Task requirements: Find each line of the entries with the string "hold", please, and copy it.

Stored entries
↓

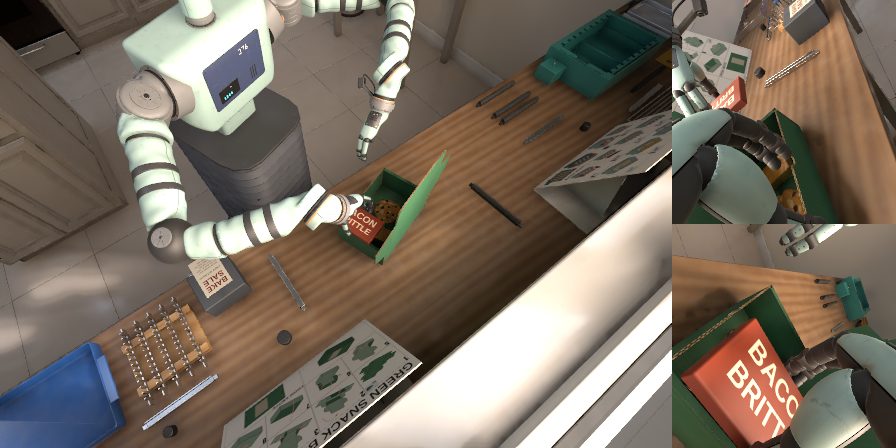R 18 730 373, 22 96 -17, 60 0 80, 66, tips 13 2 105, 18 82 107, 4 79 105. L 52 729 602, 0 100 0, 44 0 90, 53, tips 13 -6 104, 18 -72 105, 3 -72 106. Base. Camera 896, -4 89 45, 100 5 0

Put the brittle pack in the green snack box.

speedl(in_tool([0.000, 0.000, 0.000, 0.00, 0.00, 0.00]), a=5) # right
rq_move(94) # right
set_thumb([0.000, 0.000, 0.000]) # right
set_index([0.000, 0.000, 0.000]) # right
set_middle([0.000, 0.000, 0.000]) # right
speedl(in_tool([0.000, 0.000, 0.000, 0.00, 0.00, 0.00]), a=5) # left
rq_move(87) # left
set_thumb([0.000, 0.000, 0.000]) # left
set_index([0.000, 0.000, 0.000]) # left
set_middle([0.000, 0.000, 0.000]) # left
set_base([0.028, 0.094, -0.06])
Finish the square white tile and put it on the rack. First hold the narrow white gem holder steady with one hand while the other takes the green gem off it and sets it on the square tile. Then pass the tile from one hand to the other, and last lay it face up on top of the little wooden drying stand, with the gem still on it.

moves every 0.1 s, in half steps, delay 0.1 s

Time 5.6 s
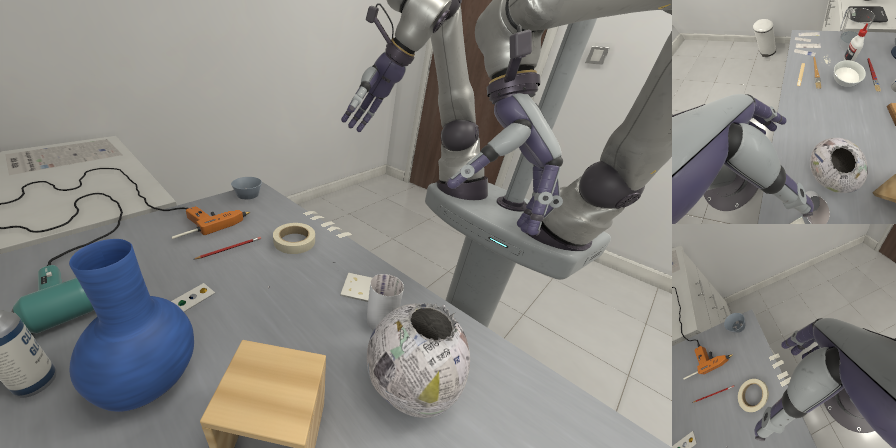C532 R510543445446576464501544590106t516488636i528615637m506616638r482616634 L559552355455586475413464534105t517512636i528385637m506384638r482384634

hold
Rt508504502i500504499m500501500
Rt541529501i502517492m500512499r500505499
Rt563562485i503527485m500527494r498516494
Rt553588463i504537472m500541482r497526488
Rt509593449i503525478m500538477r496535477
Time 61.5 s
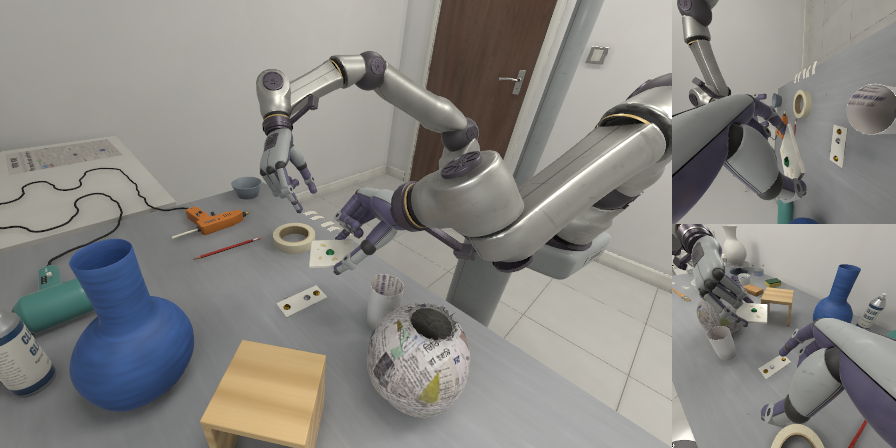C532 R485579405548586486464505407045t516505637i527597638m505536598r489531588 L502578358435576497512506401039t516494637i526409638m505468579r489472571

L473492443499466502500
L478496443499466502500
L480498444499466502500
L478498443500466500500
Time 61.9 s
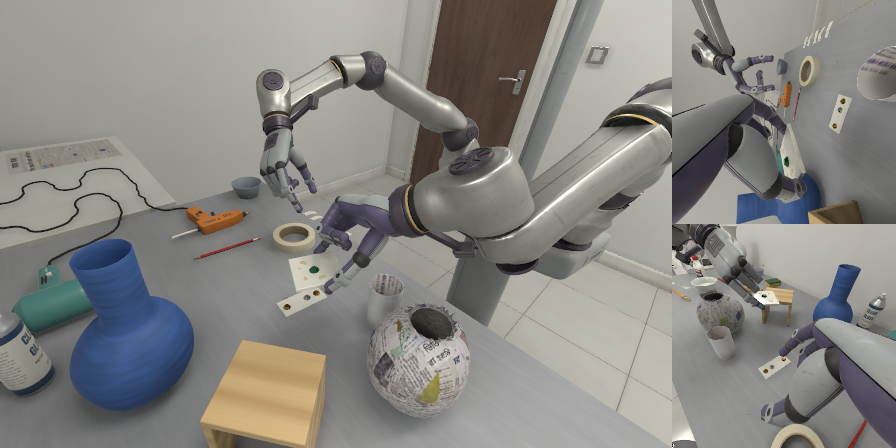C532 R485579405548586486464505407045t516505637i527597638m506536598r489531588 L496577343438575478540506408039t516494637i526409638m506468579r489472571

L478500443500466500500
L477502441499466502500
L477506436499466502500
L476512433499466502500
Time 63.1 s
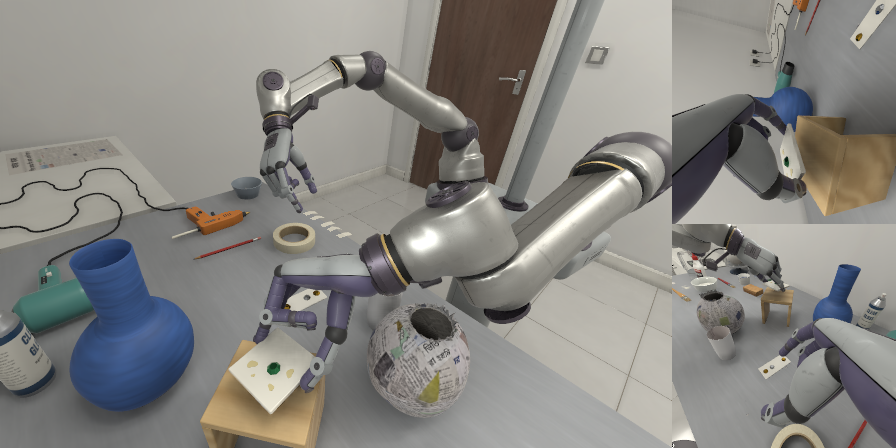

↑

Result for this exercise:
Finish the square white tile and put it on the rack. First hold the narrow white gem holder steady with one hand while the other takes the green gem off it and sets it on the square tile. Then pass the tile from one hand to the other, and last lay it face up on top of the little wooden drying stand, with the gem still on it.
hold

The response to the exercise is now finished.